From c6fbbf1eae8f35e10966826960e154c9596c86dc Mon Sep 17 00:00:00 2001
From: Fei Qin <fei.qin@corigine.com>
Date: Wed, 1 Jun 2022 10:34:49 +0200
Subject: [PATCH 73/80] nfp: remove padding in nfp_nfdk_tx_desc

NFDK firmware supports 48-bit dma addressing and
parses 16 high bits of dma addresses.

In nfp_nfdk_tx_desc, dma related structure and tso
related structure are union. When "mss" be filled
with nonzero value due to enable tso, the memory used
by "padding" may be also filled.
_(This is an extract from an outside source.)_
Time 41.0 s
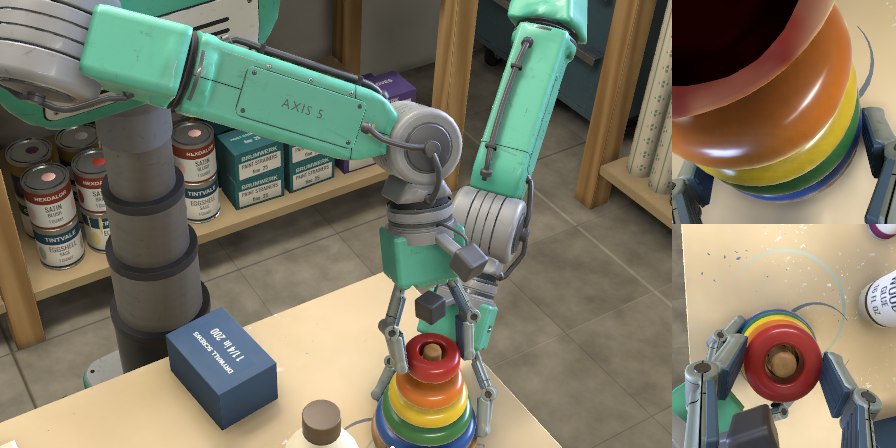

Then, firmware may
parse wrong dma addresses which causes TX watchdog
timeout problem.

This patch removes padding and unifies the dma_addr_hi
bits with the one in firmware. nfp_nfdk_tx_desc_set_dma_addr
is also added to match this change.

Fixes: c10d12e3dce8 ("nfp: add support for NFDK data path")
Signed-off-by: Fei Qin <fei.qin@corigine.com>
Signed-off-by: Yinjun Zhang <yinjun.zhang@corigine.com>
Signed-off-by: Louis Peens <louis.peens@corigine.com>
Signed-off-by: Simon Horman <simon.horman@corigine.com>
Link: https://lore.kernel.org/r/20220601083449.50556-1-simon.horman@corigine.com
Signed-off-by: Paolo Abeni <pabeni@redhat.com>
---
 drivers/net/ethernet/netronome/nfp/nfdk/dp.c   | 12 ++++++------
 drivers/net/ethernet/netronome/nfp/nfdk/nfdk.h |  3 +--
 drivers/net/ethernet/netronome/nfp/nfp_net.h   | 11 ++++++++++-
 3 files changed, 17 insertions(+), 9 deletions(-)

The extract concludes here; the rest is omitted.